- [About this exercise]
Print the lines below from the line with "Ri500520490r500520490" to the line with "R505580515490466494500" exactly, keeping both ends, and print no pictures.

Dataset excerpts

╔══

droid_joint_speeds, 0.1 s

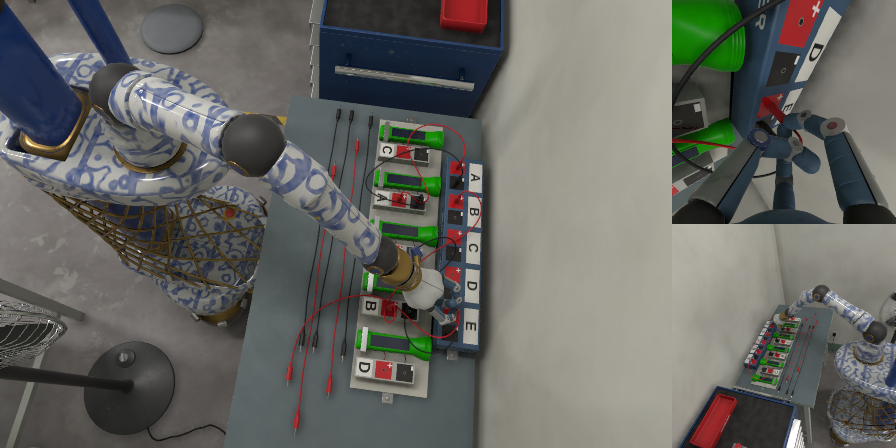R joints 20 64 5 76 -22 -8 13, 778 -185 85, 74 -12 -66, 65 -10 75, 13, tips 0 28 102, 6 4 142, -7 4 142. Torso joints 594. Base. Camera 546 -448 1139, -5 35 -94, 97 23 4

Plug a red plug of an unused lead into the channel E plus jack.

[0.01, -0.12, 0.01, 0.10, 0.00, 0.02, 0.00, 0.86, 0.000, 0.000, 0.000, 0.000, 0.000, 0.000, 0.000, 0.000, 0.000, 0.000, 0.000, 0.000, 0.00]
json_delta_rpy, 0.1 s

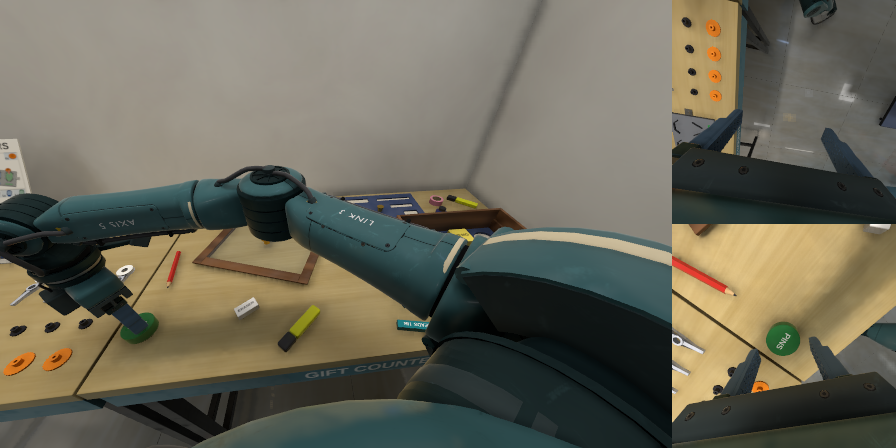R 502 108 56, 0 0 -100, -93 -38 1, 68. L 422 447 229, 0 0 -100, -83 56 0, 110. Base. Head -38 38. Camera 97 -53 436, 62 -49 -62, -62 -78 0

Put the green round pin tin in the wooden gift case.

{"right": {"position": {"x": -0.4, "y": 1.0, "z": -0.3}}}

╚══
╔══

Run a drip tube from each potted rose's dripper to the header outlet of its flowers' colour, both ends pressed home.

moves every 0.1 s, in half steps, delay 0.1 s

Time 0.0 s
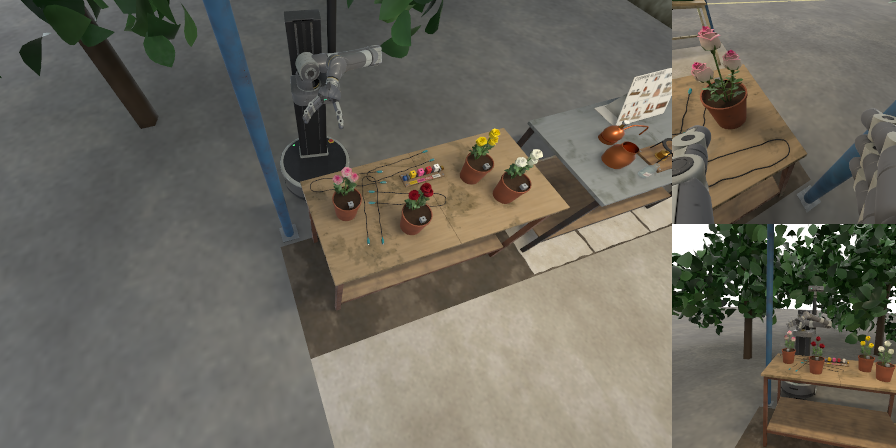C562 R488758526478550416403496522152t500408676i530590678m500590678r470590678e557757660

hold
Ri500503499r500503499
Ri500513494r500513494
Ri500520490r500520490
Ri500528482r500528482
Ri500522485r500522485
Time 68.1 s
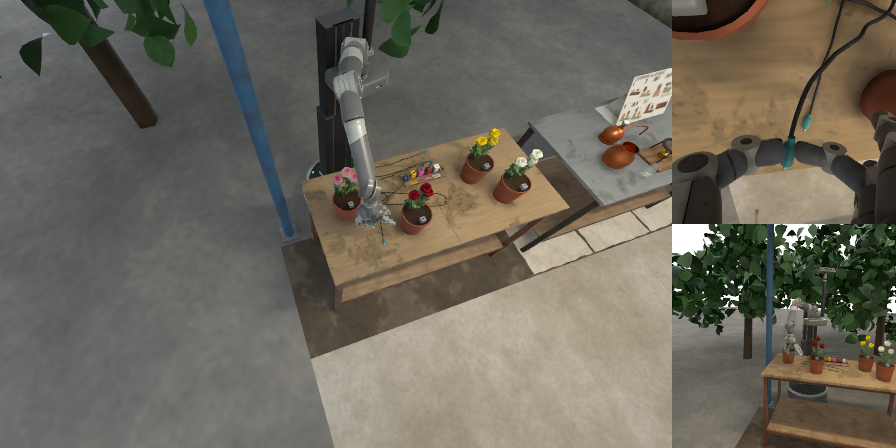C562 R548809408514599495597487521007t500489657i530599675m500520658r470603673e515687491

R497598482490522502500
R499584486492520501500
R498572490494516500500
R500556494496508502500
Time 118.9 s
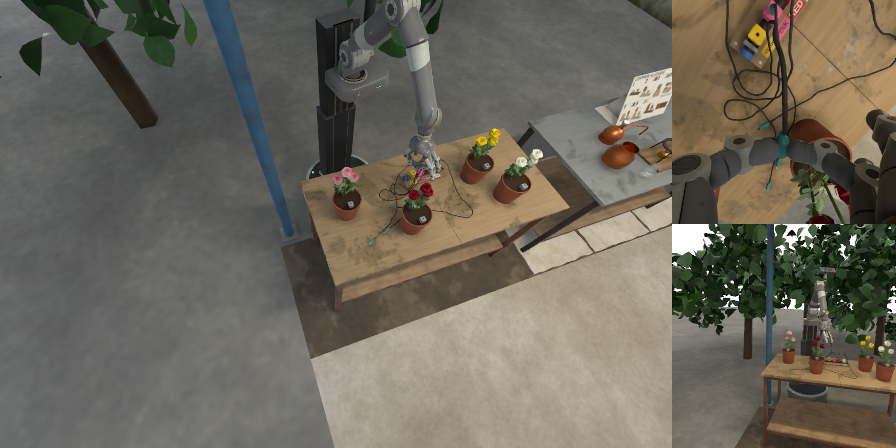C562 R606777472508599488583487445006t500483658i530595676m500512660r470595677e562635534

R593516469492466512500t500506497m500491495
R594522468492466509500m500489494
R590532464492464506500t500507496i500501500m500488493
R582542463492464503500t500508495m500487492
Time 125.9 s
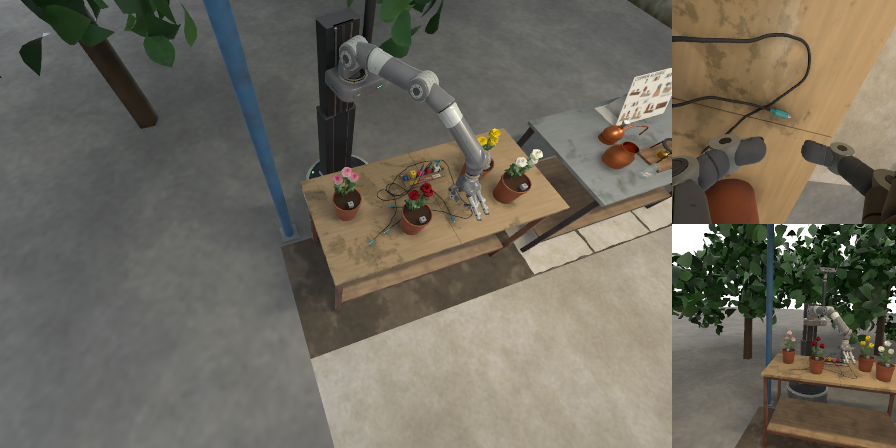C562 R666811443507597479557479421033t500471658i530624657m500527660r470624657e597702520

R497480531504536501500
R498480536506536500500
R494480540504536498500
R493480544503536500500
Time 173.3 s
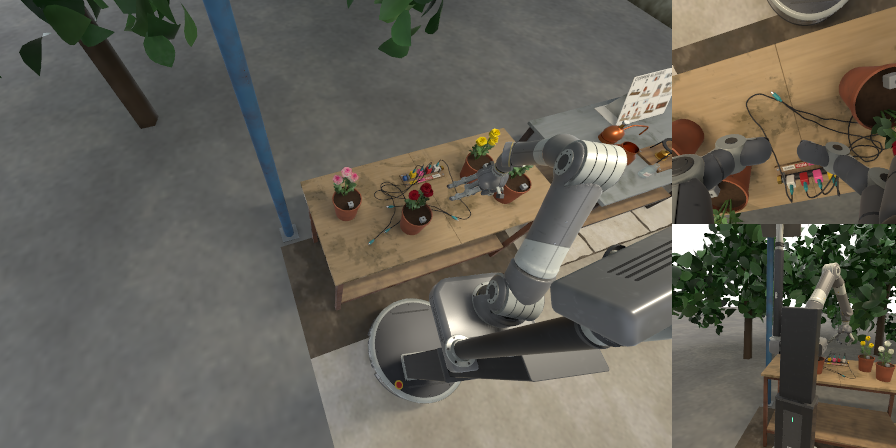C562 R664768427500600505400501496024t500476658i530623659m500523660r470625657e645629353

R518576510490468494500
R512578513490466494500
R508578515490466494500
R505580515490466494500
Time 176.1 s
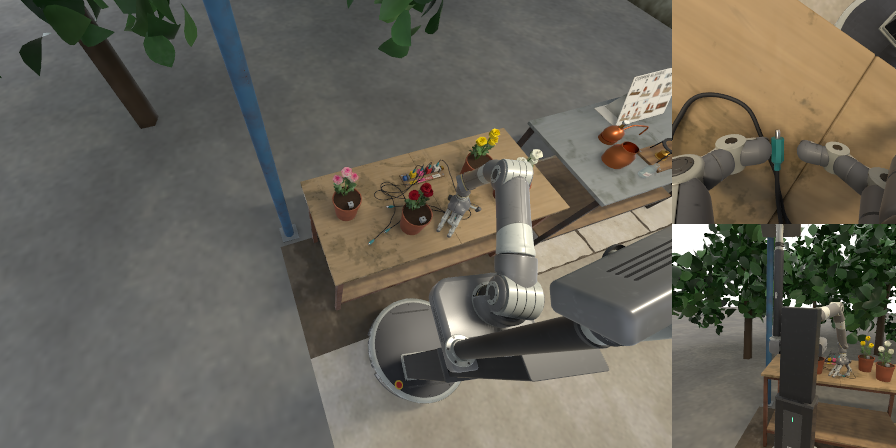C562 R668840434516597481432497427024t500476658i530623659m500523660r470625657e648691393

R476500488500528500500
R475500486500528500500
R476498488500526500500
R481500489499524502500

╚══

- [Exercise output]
Ri500520490r500520490
Ri500528482r500528482
Ri500522485r500522485
Time 68.1 s
C562 R548809408514599495597487521007t500489657i530599675m500520658r470603673e515687491

R497598482490522502500
R499584486492520501500
R498572490494516500500
R500556494496508502500
Time 118.9 s
C562 R606777472508599488583487445006t500483658i530595676m500512660r470595677e562635534

R593516469492466512500t500506497m500491495
R594522468492466509500m500489494
R590532464492464506500t500507496i500501500m500488493
R582542463492464503500t500508495m500487492
Time 125.9 s
C562 R666811443507597479557479421033t500471658i530624657m500527660r470624657e597702520

R497480531504536501500
R498480536506536500500
R494480540504536498500
R493480544503536500500
Time 173.3 s
C562 R664768427500600505400501496024t500476658i530623659m500523660r470625657e645629353

R518576510490468494500
R512578513490466494500
R508578515490466494500
R505580515490466494500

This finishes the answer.